The juggling is half the joy. Do you dart ahead to clear a cluster of monsters waiting ahead? Do you run off the beaten path to grab valuable stone for repairs? Do you stay glued to the city’s side to stop a sudden ambush? The game rarely gives you enough time to do everything, which keeps the playthroughs feeling fresh and frantic.
Every so often, you hit a sheltered checkpoint, a little breather where you can visit a vendor, buy new city districts, and pick a side-path to explore for extra perks. These tiny intermissions are always welcome, mostly because they let you breathe for eight seconds before taking on the next path.

Death, Progress, and the Road Ahead
Of course, things will go wrong. They always go wrong. Your hero can fall and instantly respawn without ending the run, but if the city takes too much damage, that’s curtains. Fortunately, each failed attempt earns you compasses, persistent currency used between runs to upgrade the city and your hero. Stronger towers, tougher walls, better attack power… all the usual meta-progression comforts, but implemented in a way that naturally suits the journey.
It’s the kind of game where even a doomed run feels worthwhile, because you’re still inching forward in the long term. And with the controls being so simple, move with the analogue stick, attack automatically, you can slip into that “just one more go” groove pretty easily. If you’ve ever played a survival game, you know exactly how dangerous that mindset is for your sleep schedule.
A Style That Knows Exactly What It Wants
Visually, Rock & Road looks great. The dark, shadowy creatures with glowing red highlights feel genuinely threatening without being overly grim, and the growing city looks fantastic as it mutates into your own bizarre architectural experiment. The soundtrack leans into rock metal energy, perfectly fitting the rhythm of endless danger and constant momentum. It’s loud, punchy, and oddly motivating when you’re scraping your city back from the brink.

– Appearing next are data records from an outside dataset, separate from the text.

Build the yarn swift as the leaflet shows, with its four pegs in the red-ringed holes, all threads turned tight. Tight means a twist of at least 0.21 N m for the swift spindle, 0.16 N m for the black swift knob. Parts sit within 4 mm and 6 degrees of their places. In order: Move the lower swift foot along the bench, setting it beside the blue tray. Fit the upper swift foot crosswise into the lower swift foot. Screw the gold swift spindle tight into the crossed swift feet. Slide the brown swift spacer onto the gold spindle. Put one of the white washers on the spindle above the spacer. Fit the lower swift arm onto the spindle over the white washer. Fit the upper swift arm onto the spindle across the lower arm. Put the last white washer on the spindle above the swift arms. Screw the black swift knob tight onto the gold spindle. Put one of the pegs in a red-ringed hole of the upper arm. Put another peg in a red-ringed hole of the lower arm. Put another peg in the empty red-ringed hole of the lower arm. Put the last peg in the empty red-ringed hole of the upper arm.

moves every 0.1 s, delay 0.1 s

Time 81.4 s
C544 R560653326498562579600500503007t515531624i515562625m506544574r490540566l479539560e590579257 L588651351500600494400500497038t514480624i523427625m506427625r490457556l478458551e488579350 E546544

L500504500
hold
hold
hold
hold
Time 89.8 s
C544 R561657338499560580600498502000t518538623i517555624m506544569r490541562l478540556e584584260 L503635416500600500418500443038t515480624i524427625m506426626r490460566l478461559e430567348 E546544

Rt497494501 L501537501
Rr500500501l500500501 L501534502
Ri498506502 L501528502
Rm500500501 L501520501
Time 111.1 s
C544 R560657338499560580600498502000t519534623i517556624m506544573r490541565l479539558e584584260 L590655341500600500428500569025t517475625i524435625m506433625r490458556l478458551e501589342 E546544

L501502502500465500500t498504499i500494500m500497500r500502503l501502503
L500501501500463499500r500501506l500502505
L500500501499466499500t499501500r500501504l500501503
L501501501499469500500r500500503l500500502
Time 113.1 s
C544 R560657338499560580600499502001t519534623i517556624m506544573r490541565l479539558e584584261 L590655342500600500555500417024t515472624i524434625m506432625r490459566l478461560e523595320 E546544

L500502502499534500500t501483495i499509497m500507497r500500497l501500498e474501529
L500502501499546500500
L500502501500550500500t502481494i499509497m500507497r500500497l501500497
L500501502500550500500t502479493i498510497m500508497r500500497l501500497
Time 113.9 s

Conclusion: A Road Worth Travelling
Monsters Are Coming! Rock & Road is an energetic, clever take on the survivors-like formula, offering something refreshingly different without losing the pick-up-and-play appeal that defines the genre. It’s fast, it’s frantic, and it’s full of personality. If you enjoy juggling chaos, building strange little contraptions on wheels, or simply want a new spin on a familiar blueprint, this is absolutely worth diving into. And for the price, it packs an impressive amount of ingenuity. If you’re burnt out on the genre, maybe give yourself a breather first, but if you’re ready for something lively, layered, and surprisingly strategic, this road is well worth travelling.